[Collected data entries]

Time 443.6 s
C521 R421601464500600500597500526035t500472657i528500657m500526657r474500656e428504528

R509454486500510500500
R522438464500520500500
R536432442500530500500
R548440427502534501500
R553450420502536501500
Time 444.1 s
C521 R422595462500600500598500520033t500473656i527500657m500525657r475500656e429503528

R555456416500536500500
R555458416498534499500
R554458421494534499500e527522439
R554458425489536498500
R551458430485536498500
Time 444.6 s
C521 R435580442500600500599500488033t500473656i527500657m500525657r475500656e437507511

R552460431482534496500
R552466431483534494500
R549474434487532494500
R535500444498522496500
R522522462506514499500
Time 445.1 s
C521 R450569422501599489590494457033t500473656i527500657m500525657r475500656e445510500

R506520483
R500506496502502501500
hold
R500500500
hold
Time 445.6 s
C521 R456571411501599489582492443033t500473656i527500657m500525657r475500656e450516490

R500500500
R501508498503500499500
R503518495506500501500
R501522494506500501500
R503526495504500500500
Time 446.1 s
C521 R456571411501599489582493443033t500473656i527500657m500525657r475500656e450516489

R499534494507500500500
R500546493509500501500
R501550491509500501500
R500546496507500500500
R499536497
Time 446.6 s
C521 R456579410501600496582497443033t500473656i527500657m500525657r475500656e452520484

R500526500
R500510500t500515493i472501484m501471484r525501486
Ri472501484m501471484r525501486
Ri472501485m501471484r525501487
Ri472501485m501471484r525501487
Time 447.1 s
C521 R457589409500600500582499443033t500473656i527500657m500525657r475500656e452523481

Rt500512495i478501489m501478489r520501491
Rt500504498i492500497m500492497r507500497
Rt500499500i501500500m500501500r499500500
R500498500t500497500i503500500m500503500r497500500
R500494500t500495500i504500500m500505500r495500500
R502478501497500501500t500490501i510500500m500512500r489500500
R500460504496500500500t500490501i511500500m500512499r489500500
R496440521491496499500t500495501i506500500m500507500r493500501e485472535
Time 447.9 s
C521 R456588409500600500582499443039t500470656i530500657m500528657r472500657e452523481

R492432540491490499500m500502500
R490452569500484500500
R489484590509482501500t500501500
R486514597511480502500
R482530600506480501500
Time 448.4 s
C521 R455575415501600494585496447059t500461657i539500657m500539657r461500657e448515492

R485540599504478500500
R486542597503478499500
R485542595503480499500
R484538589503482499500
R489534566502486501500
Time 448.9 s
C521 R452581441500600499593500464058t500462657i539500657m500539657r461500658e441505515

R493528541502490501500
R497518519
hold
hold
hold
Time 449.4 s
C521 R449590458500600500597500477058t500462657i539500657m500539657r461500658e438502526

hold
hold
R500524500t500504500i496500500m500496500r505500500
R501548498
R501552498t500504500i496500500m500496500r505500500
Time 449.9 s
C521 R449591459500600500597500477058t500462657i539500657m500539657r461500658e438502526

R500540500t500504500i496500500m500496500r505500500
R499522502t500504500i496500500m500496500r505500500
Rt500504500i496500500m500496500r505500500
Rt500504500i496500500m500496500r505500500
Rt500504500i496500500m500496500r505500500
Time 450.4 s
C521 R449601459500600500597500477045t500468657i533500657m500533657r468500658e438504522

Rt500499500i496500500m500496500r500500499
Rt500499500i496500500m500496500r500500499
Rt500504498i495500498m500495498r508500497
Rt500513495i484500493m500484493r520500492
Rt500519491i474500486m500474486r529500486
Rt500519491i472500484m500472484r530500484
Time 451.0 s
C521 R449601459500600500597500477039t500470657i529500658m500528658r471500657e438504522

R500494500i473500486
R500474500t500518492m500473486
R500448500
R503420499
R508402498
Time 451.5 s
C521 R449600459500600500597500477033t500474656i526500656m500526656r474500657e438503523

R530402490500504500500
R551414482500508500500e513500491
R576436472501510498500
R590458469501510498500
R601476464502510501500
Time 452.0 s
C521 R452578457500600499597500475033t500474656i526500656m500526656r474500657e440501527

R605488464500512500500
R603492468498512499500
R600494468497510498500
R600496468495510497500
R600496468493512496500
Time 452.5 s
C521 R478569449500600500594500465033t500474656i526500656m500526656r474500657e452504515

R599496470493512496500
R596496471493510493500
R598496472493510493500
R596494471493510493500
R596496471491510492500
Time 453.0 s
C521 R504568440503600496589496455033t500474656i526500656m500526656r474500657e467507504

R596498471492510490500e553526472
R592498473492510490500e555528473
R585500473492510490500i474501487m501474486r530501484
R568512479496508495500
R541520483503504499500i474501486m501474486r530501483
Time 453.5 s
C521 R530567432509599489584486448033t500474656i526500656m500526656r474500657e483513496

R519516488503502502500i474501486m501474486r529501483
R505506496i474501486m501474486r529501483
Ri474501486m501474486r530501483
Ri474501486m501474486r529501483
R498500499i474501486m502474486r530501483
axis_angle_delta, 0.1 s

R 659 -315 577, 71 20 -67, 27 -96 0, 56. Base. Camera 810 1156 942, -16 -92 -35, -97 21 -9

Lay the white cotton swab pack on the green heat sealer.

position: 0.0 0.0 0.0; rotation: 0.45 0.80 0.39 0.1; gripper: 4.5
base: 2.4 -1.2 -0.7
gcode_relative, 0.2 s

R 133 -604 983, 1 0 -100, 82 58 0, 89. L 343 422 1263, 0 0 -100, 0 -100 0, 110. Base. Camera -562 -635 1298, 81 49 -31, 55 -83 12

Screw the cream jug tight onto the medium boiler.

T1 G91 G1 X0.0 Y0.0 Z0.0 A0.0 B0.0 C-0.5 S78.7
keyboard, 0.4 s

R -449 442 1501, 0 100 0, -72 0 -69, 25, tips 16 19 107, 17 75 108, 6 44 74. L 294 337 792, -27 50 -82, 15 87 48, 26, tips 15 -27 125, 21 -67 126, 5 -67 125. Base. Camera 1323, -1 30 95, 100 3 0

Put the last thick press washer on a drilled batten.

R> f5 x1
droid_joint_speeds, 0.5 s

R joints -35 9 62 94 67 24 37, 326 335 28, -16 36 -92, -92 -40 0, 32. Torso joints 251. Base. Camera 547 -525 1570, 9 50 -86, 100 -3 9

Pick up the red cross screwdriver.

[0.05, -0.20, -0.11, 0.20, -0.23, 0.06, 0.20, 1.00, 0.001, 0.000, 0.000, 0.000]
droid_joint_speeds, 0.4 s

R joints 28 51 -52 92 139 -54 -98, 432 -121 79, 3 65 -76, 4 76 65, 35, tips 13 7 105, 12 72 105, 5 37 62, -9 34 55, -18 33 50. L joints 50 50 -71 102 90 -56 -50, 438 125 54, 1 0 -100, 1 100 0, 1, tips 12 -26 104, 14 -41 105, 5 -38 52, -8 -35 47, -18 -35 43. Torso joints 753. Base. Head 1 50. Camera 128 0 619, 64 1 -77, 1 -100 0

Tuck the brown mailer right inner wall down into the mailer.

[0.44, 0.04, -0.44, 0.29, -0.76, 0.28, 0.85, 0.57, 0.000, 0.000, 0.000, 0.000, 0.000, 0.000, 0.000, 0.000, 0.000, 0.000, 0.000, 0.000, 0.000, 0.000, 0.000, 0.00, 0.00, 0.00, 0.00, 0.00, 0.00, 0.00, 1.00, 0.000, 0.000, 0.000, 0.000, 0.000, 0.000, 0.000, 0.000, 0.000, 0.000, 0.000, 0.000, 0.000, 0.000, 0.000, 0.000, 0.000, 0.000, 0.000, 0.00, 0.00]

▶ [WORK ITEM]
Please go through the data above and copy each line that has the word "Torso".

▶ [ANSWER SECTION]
R joints -35 9 62 94 67 24 37, 326 335 28, -16 36 -92, -92 -40 0, 32. Torso joints 251. Base. Camera 547 -525 1570, 9 50 -86, 100 -3 9
R joints 28 51 -52 92 139 -54 -98, 432 -121 79, 3 65 -76, 4 76 65, 35, tips 13 7 105, 12 72 105, 5 37 62, -9 34 55, -18 33 50. L joints 50 50 -71 102 90 -56 -50, 438 125 54, 1 0 -100, 1 100 0, 1, tips 12 -26 104, 14 -41 105, 5 -38 52, -8 -35 47, -18 -35 43. Torso joints 753. Base. Head 1 50. Camera 128 0 619, 64 1 -77, 1 -100 0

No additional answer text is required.